Note: If the average monitor frequency were to shorten to 1-minute, this would impact the resources required to process that additional job demand by an order of magnitude! 10x the memory, 10x the cpu cores, and 10x the IOPS.
This is just a rough estimate of job demand to gauge what size each host ought to be. Assume that each job takes 30 seconds to process (conservatively). That means each heavy worker could process 2 heavy jobs (non-ping) per minute. In this conservative case, you’d need more cpu cores, which translates to more heavy workers, which translates to more memory at 2.5 GiB (Gibibytes) per cpu core, our recommended level as @babbott referenced in the requirements link.
Here’s a query to see how many monitors are set to a PL by type of monitor:
SELECT uniqueCount(monitorId) FROM SyntheticCheck WHERE location = 'YOUR_PL' FACET type SINCE 2 days ago
This query will calculate the average monitor frequency across all non-ping monitors for a specific account:
SELECT 60*24*2*uniqueCount(monitorId)/count(monitorId) as 'Avg Frequency (minutes)' FROM SyntheticCheck WHERE location = 'YOUR_PL' and type != 'SIMPLE' SINCE 2 days ago
Note that if the timeframe is changed from 2 days, make sure to also update the
60*24*2 to reflect the number of minutes in that timeframe.
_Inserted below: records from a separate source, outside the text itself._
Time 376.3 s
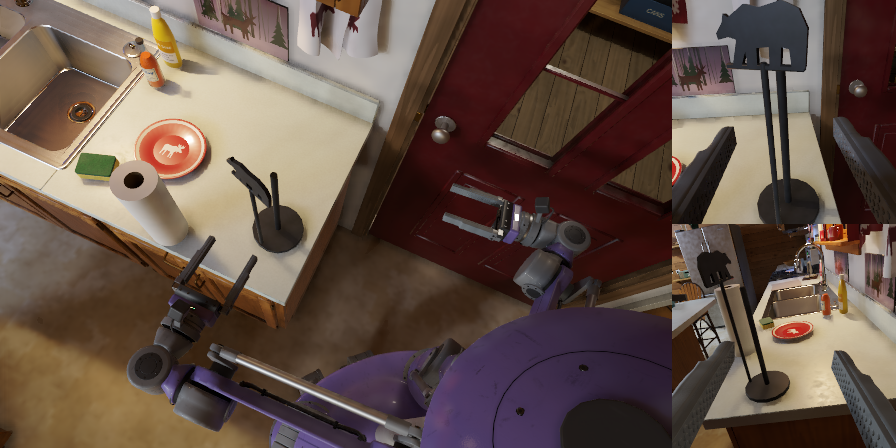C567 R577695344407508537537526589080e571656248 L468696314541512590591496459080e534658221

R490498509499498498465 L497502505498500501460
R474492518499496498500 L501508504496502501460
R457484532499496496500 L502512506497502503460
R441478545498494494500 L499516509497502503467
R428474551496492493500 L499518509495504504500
My colleague likes to think of it in terms of the rate at which jobs are getting added to the PL queue (publish rate) versus the rate at which jobs are being pulled off the queue by the minion (consumption rate).
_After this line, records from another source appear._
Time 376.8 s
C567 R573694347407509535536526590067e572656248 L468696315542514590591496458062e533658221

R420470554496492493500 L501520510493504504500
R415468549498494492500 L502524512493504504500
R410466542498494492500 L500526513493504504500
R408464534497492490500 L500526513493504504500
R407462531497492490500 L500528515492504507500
If the publish rate exceeds the consumption rate, the queue will grow. The rate at which the queue grows can give you an idea about how much “extra” capacity the PL needs from hosts with minions running on them.
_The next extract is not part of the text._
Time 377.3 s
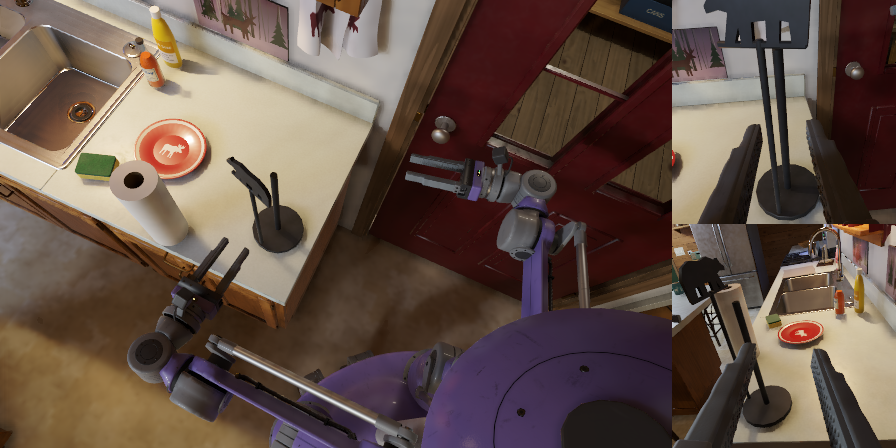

To see actual values for the publish rate that is in excess of the current consumption rate, i.e. how much extra demand is beyond the minion’s rate to process jobs off the queue:
SELECT derivative(checksPending, 1 minute) as 'queue growth rate (per minute)' FROM SyntheticsPrivateLocationStatus where name = 'YOUR_PL' SINCE 2 days ago TIMESERIES
To see actual values for consumption rate:
SELECT rate(uniqueCount(jobId), 1 minute) FROM SyntheticRequest WHERE type != 'SIMPLE' FACET location SINCE 2 weeks ago TIMESERIES
Also important are queries that can highlight performance issues and errors:
Assess memory usage
SELECT latest(minionPhysicalMemoryUsedPercentage) from SyntheticsPrivateMinion FACET minionLocation SINCE 2 weeks ago TIMESERIES Max
Assess Internal Engine Errors
SELECT 100*latest(minionJobsInternalEngineError)/latest(minionJobsReceived) as 'IEE rate (%)' from SyntheticsPrivateMinion FACET minionLocation SINCE 2 weeks ago TIMESERIES Max
Assess job failure rate
SELECT 100*latest(minionJobsFailed)/latest(minionJobsReceived) as 'job failure rate (%)' from SyntheticsPrivateMinion FACET minionLocation since 2 weeks ago TIMESERIES MAX
The rate of job failures vs total jobs can provide a measure of how significant failed jobs are to the minion over time. This query does not identify why the failures happened. They could be scripting errors, actual endpoint failures, or cpm issues (leading to alerts and false positives).
Monitors with failing checks contribute to retries on the queue, which require additional resources to process. So it’s best to try to fix monitors with script errors to reduce the demand on the minion.
Looking forward to hearing back on your host’s resources and how many jobs each heavy worker needs to process per minute.
We have resolved the issue, @kmullaney the query provided helped a lot to understand the issue. Actually we need to more minions, the disk space and memory was fine of the 2 minions we already had. There are around 600 tests running from those two minions mostly in 5min interval which was huge task for two minions to handle. We have added 6 more minions to load balance the minions. After adding and load balancing the minions, currently no job are getting failed or stuck in the queue.